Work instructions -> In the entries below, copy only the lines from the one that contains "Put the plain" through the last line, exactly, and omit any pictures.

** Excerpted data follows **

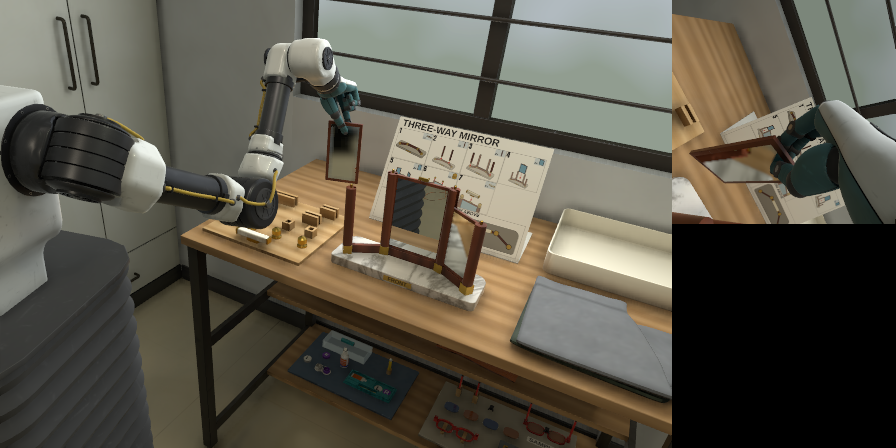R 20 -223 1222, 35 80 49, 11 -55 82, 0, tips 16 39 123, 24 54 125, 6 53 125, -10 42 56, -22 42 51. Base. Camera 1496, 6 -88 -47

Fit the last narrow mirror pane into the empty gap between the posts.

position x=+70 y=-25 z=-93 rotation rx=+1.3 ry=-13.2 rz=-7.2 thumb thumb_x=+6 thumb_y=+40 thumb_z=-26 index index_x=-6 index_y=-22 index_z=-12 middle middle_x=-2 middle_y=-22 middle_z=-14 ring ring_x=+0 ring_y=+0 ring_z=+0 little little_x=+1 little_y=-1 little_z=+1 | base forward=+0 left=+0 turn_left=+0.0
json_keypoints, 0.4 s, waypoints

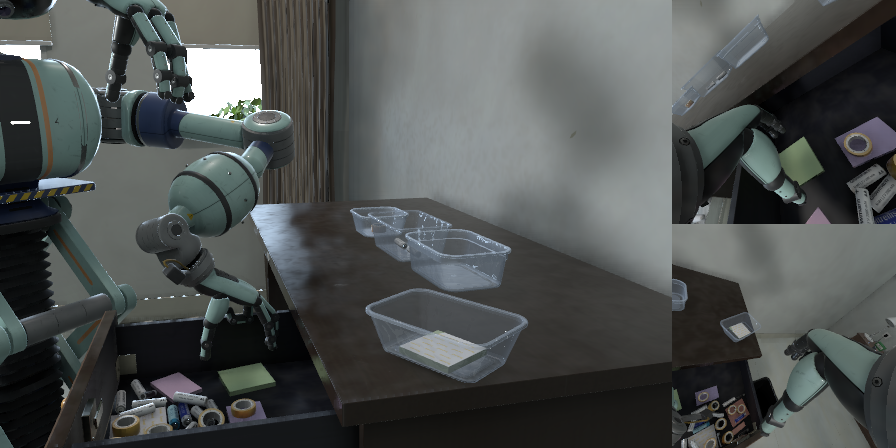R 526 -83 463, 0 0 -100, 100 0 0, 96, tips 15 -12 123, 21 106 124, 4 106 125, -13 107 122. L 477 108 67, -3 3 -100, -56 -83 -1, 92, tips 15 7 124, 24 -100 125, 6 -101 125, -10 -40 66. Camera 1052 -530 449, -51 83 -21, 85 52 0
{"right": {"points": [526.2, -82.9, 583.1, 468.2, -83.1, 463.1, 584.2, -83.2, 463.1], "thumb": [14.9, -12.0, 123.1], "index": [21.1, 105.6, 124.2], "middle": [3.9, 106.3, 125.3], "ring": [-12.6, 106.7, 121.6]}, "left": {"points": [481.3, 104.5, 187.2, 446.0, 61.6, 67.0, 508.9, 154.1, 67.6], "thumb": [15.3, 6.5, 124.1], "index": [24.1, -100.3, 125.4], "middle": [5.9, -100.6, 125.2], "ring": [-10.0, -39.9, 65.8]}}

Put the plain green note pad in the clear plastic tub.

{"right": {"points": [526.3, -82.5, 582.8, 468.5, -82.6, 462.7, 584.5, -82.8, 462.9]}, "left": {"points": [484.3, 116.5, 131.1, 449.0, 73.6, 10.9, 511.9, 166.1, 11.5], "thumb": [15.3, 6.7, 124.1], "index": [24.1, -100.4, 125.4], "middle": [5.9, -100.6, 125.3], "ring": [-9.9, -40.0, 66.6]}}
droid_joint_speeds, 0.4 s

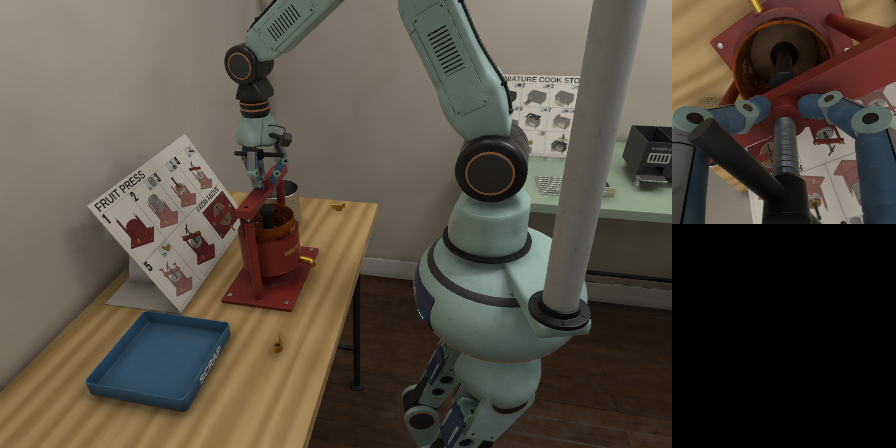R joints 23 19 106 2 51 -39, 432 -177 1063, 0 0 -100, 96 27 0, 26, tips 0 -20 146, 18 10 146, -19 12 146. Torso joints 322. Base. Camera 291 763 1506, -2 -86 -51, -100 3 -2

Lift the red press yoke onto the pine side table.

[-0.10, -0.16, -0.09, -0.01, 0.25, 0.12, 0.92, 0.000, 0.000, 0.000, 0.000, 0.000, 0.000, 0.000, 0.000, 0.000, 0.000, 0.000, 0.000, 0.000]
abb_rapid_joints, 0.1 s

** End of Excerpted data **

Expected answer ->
Put the plain green note pad in the clear plastic tub.

{"right": {"points": [526.3, -82.5, 582.8, 468.5, -82.6, 462.7, 584.5, -82.8, 462.9]}, "left": {"points": [484.3, 116.5, 131.1, 449.0, 73.6, 10.9, 511.9, 166.1, 11.5], "thumb": [15.3, 6.7, 124.1], "index": [24.1, -100.4, 125.4], "middle": [5.9, -100.6, 125.3], "ring": [-9.9, -40.0, 66.6]}}
droid_joint_speeds, 0.4 s

R joints 23 19 106 2 51 -39, 432 -177 1063, 0 0 -100, 96 27 0, 26, tips 0 -20 146, 18 10 146, -19 12 146. Torso joints 322. Base. Camera 291 763 1506, -2 -86 -51, -100 3 -2

Lift the red press yoke onto the pine side table.

[-0.10, -0.16, -0.09, -0.01, 0.25, 0.12, 0.92, 0.000, 0.000, 0.000, 0.000, 0.000, 0.000, 0.000, 0.000, 0.000, 0.000, 0.000, 0.000, 0.000]
abb_rapid_joints, 0.1 s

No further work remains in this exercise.